Халат, который рядовой Кудлин натянул на себя, скрыл его полностью, до самых пяток. Плечи у халата были огромными, рукава длинными, сморщенными, и Кудлин постоянно поддёргивал их. Вид у Вени был смущённым, словно у нашкодившего школяра.
— Я тут, товарищ лейтенант… — начал он и засмущался чего-то: то ли палаты, битком набитой ранеными, в которой запросто можно заплутать, скиснуть, когда каждый взгляд обращается к двери, едва она открывается, в глазах раненых написано всё — и боль, и страдание, и голод, и ожидание избавления; то ли перед собственным командиром почувствовал себя неловко — вон Веня даже звание перепутал, на один кубарь взял выше — из младшего лейтенанта в лейтенанты перевёл Каретникова.
— Младший лейтенант, — поправил Игорь Каретников.
— Нет, уже лейтенант, — Кудлин качнул стриженной под бокс головой, — вам новое звание присвоили. — Веня оглянулся, ища, куда бы сесть, но табуретки поблизости не оказалось, и он, вздохнув, переступил с ноги на ногу. Большие кудлинские кирзачи громыхнули по деревянному полу. Они будто бы существовали сами по себе, эти кирзачи, а Веня Кудлин: сам по себе.
— Садись, Кудлин, на кровать. Не бойся.
— Я вам, товарищ лейтенант, от наших ребят подарок привёз, — Кудлин запустил руку в ватные штаны, достал оттуда что-то очень небольшое, схожее с запонками. Посмотрел в кулак, зажал. Примерился, сел на край кровати. Поглядел назад — не придавил ли чего. Нет, вроде бы ничего не придавил.
— С повышеньицем, лейтенант! — подал голос сосед, мичман. — Когда победим, магарыч с тебя.
— Вот какой подарок, — Веня разжал руку.
В ковшике ладони Каретников увидел четыре окрашенных в защитный цвет кубаря с жестяными тонкими шпеньками. Такие кубари Каретников ещё не видел, у него в петлицах были малиновые эмалевые кубики, так называемые парадные.

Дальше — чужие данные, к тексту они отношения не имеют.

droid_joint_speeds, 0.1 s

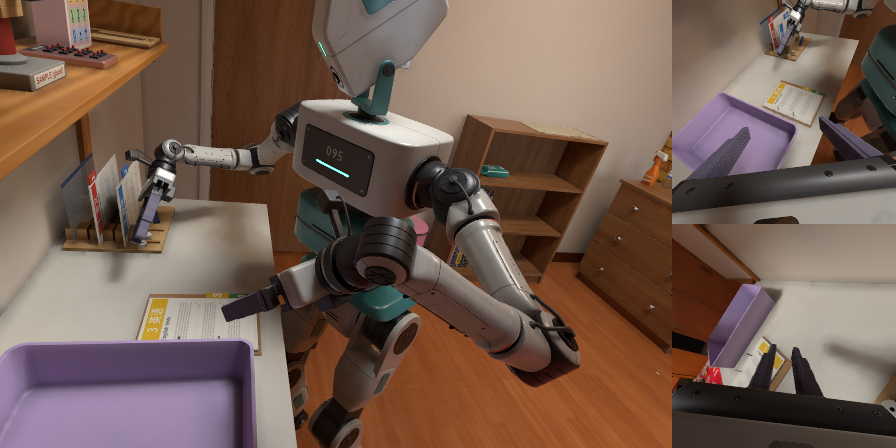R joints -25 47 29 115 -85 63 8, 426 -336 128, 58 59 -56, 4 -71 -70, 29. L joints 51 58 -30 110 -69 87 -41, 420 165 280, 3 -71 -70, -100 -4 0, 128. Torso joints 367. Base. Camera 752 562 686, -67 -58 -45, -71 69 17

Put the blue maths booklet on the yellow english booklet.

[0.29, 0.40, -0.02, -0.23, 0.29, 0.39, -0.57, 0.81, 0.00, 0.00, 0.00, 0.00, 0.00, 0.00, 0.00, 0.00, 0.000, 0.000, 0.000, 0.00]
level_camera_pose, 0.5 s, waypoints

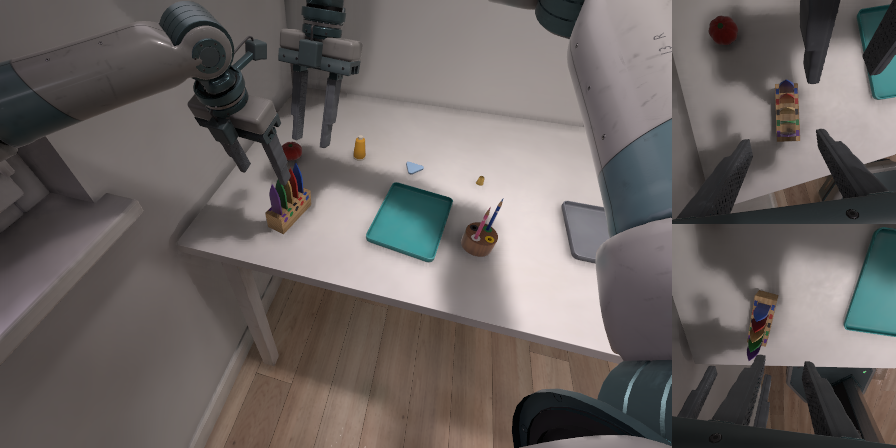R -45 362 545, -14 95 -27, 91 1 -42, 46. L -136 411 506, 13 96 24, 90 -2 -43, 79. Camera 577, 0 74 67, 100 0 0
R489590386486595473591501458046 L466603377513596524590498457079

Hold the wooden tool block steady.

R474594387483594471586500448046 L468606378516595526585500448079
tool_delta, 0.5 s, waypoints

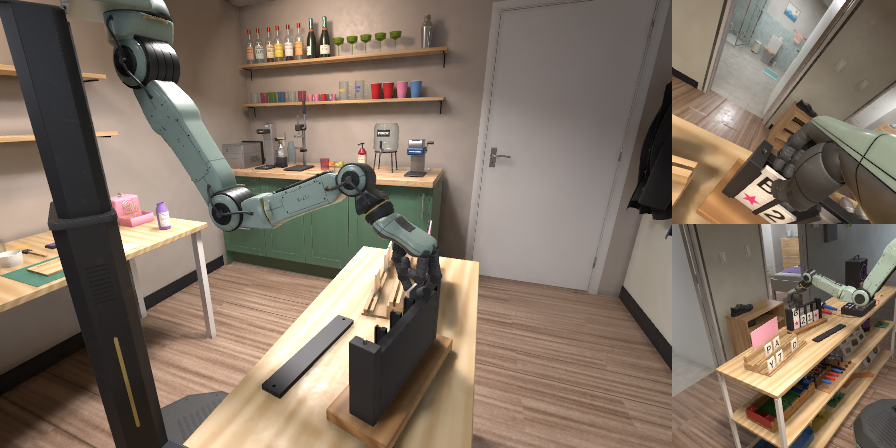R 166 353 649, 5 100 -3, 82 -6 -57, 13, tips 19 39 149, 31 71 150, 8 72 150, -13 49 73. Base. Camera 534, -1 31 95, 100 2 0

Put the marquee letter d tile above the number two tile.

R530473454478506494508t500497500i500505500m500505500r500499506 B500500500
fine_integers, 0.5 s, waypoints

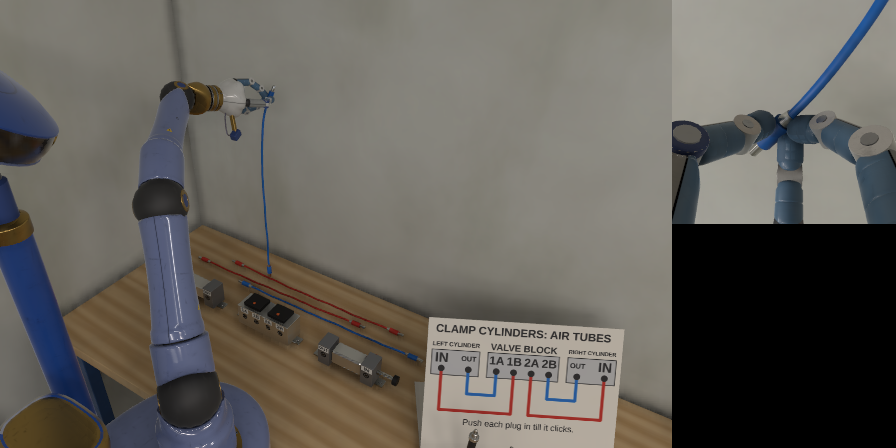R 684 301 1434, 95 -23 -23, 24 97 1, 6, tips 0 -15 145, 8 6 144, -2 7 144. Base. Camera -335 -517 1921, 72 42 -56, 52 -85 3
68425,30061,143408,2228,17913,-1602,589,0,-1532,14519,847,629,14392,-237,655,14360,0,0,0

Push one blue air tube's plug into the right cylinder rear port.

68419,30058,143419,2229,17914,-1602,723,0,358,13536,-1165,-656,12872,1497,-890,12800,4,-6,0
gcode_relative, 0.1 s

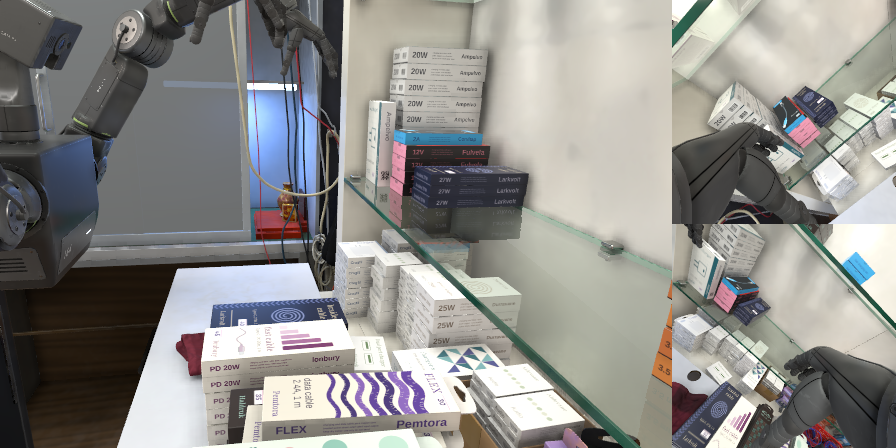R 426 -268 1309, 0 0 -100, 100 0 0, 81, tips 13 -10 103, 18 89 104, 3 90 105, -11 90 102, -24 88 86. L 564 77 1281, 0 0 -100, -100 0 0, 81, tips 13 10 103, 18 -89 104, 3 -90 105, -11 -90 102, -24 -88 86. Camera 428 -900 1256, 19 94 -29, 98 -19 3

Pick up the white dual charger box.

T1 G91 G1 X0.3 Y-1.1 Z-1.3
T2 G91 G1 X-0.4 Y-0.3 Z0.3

— Вот, — Кудлин протянул Каретникову кубари, ссыпал в руку.
Каретников улыбнулся, хотел что-то сказать, поблагодарить Кудлина, но не смог — голос чего-то пропал, язык во рту сделался неповоротливым, тяжёлым — онемел, и всё тут! Эта забота оттуда, с фронта, была трогательной и неожиданной, она была как лишний кусок хлеба — довесок к пайке, вызывала ощущение тепла, чего-то очень доброго, обязывающего человека к жизни.